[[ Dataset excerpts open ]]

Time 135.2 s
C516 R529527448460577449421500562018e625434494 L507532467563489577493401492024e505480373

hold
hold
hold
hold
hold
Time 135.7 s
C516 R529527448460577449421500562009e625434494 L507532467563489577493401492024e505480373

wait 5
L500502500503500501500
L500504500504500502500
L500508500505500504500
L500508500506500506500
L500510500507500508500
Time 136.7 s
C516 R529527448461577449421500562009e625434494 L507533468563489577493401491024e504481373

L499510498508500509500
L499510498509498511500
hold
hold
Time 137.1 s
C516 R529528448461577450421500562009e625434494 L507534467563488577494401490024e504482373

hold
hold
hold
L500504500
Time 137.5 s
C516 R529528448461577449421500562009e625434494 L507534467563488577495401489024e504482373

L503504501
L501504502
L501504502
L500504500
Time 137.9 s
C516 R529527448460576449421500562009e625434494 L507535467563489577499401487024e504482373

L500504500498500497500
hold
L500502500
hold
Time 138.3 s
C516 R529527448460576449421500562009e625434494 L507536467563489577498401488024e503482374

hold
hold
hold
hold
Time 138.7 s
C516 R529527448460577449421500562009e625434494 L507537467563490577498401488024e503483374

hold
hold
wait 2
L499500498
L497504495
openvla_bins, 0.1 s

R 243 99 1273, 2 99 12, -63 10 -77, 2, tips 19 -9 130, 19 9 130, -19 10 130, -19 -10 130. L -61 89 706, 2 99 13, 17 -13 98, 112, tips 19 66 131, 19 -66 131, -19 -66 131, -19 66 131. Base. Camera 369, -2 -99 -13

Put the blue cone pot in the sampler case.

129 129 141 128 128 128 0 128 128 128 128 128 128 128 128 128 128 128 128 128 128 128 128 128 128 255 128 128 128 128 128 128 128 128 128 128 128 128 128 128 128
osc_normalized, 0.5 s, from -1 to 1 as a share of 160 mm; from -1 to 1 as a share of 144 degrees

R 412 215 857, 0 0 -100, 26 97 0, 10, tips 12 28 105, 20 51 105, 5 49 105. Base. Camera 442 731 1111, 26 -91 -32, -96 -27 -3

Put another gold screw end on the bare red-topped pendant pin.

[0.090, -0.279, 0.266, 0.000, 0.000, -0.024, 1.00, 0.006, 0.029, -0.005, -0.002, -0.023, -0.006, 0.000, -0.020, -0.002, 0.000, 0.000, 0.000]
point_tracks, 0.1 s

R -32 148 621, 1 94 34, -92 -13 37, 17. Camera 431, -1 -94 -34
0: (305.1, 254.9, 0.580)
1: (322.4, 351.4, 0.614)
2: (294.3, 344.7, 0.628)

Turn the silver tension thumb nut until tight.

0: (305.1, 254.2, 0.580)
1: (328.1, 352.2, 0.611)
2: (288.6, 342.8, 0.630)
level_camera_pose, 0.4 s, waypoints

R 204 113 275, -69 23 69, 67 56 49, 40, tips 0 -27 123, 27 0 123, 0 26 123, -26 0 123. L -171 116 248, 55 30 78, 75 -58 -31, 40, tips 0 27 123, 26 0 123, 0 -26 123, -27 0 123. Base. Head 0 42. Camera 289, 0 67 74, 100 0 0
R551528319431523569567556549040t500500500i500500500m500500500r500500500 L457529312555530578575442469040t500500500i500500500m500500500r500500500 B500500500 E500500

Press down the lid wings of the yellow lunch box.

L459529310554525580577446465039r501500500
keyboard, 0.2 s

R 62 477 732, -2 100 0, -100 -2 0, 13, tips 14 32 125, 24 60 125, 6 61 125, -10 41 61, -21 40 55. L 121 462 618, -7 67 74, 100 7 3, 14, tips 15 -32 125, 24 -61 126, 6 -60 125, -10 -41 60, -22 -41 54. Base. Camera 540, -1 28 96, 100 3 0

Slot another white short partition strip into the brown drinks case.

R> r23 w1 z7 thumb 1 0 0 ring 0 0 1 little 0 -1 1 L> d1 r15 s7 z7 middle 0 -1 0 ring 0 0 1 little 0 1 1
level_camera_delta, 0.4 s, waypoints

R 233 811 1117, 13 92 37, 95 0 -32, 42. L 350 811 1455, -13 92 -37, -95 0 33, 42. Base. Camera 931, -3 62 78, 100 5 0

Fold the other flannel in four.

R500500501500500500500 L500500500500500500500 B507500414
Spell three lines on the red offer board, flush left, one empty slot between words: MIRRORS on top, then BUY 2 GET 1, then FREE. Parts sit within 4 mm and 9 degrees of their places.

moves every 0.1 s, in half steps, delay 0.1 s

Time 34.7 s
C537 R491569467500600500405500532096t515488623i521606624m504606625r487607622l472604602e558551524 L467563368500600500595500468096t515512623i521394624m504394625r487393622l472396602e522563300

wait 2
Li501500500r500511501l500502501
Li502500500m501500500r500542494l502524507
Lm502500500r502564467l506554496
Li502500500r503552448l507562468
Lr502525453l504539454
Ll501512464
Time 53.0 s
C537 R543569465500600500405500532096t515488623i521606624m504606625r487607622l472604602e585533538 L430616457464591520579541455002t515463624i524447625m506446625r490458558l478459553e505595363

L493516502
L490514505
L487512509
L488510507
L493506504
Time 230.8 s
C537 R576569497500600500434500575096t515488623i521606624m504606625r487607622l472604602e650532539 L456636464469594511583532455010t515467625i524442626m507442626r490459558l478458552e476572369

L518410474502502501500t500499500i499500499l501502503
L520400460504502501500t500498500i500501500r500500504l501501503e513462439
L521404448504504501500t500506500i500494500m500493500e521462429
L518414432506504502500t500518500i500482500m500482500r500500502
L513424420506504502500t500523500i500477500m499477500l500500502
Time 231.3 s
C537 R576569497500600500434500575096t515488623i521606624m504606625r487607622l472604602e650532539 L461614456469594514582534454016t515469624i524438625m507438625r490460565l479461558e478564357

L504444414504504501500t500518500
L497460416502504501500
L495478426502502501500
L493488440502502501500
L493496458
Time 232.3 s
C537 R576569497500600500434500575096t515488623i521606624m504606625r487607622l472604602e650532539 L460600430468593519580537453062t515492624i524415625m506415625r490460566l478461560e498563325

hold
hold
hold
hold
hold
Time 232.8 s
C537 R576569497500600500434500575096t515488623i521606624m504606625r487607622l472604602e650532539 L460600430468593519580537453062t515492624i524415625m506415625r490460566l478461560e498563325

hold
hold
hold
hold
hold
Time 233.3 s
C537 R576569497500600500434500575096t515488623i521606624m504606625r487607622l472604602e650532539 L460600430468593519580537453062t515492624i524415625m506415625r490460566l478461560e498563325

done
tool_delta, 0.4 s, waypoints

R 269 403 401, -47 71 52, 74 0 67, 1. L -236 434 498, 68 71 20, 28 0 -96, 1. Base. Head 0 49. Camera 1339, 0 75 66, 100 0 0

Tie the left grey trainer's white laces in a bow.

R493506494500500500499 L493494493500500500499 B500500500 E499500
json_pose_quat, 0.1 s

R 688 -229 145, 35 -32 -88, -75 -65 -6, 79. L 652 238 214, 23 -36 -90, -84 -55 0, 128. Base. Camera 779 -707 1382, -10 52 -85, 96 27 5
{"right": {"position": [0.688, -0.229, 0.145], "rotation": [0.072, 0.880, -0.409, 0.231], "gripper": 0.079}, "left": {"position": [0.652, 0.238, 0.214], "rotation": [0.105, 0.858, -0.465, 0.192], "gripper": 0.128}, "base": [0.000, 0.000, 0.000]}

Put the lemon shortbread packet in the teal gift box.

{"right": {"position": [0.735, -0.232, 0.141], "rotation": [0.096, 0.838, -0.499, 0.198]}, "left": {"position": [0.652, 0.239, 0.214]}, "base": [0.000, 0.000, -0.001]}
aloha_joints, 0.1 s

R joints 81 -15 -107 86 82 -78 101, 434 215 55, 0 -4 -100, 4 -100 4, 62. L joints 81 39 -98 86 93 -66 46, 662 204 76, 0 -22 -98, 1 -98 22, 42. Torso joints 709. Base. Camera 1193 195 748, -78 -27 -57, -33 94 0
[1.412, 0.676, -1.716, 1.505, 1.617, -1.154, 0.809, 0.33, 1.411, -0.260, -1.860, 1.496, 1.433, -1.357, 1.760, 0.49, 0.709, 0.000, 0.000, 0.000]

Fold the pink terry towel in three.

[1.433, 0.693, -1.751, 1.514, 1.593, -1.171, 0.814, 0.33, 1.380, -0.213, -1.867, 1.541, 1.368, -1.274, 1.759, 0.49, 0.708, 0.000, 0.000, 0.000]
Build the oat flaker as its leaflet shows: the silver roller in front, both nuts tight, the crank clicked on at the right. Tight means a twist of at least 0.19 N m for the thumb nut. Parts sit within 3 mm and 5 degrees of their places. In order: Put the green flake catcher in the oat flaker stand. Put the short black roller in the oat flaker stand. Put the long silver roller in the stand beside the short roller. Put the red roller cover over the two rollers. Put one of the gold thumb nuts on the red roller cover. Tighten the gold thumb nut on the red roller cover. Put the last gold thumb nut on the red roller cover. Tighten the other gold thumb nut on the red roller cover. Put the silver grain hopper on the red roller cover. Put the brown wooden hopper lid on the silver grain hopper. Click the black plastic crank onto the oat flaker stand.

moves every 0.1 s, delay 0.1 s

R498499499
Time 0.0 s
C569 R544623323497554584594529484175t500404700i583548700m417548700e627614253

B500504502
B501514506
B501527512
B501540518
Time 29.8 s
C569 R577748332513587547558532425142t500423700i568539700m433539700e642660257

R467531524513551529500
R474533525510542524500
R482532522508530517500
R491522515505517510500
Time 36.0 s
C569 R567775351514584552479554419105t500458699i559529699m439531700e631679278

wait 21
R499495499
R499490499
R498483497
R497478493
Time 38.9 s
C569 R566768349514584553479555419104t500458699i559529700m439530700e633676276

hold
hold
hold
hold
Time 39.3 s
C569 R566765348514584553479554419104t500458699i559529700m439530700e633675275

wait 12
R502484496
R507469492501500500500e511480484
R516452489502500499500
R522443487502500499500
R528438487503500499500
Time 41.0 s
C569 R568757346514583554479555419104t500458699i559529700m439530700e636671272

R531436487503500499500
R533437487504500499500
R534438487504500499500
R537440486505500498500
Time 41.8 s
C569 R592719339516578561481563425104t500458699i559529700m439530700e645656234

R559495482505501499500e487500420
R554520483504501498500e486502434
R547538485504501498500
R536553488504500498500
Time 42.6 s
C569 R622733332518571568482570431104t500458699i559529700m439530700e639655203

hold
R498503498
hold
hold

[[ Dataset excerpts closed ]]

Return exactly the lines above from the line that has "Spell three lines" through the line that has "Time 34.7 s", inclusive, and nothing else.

Spell three lines on the red offer board, flush left, one empty slot between words: MIRRORS on top, then BUY 2 GET 1, then FREE. Parts sit within 4 mm and 9 degrees of their places.

moves every 0.1 s, in half steps, delay 0.1 s

Time 34.7 s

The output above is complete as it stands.